Это явно был опытный персонаж, хотя бы судя по тому, что одну руку он не выпускал из кармана своего теплого полушубка. И, хотя это была левая рука, я бы не стал обольщаться на его счет. Сиплый парень стал неумело ощупывать меня, нашел бумаги Аненэрбе и передал их Мире. Потом он перешел к Карстену, нашел такие-же бумаги и тоже передал их Мире. Вслед за бумагами последовал фонарик, напечатанные на принтере рейхсмарки и медная мелочь, полученная Карстеном от кондуктора автобуса. Вдруг парень вздрогнул, испуганно взглянул Карстену в лицо и перевел взгляд на Миру.
– Что там еще, Лейб? – спросила она.
Тот молча показал ей пистолет. Второй поляк присвистнул.
– Пустой – сказал Лейб, неумело вытащив обойму и неловко сунул оружие себе в карман.

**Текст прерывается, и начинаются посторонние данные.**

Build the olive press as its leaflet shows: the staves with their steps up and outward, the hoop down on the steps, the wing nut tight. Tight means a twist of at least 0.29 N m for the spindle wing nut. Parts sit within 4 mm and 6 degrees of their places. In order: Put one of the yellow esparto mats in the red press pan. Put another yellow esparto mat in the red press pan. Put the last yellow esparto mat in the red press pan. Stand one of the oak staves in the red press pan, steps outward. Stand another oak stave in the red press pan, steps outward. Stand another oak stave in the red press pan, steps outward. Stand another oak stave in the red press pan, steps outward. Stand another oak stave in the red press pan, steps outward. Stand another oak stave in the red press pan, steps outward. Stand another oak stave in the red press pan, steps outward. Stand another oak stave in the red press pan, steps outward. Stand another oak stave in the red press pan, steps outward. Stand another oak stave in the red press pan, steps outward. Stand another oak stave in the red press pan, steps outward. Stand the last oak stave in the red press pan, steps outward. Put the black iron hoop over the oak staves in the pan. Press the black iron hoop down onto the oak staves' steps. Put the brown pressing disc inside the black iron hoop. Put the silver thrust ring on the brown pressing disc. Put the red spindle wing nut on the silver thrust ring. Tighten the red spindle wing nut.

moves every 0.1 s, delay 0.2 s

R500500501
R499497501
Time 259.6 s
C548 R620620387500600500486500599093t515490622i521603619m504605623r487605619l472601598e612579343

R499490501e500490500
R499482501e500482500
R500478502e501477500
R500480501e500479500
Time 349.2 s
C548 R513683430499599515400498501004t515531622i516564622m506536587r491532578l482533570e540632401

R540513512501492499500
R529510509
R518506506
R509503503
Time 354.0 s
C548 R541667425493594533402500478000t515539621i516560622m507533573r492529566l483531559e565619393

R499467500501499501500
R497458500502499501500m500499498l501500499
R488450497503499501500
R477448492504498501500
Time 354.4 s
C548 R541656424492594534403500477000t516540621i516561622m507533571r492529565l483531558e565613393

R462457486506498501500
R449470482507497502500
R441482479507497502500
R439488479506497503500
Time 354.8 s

Я удивленно посмотрел на Карстена. Он что, не знал, что в юргеновском "вальтере" не было патронов? Но тот по-прежнему смотрел только на девушку с ружьем. Мира просмотрела наши бумаги, подсвечивая себе конфискованным фонариком, и удивленно подняла брови.
– Что это за подпись? – спросила она, протягивая наши бумаги пожилому.
Тот взял их в руки и начал рассматривать, пока Мира ему подсвечивала, а молодой поляк заглядывал через плечо. Лица офицера не было видно, я лишь заметил. как он бросил быстрый взгляд на Карстена, потом на меня и снова уставился в бумаги. Молодой снова присвистнул и тоже посмотрел на нас.
– Подпись… – задумчиво произнес пожилой – Интересная тут подпись.
– Пан Поважный, что такое Аненэрбе? – спросил Казимеж – И что этой Аненэрбе от нас надо?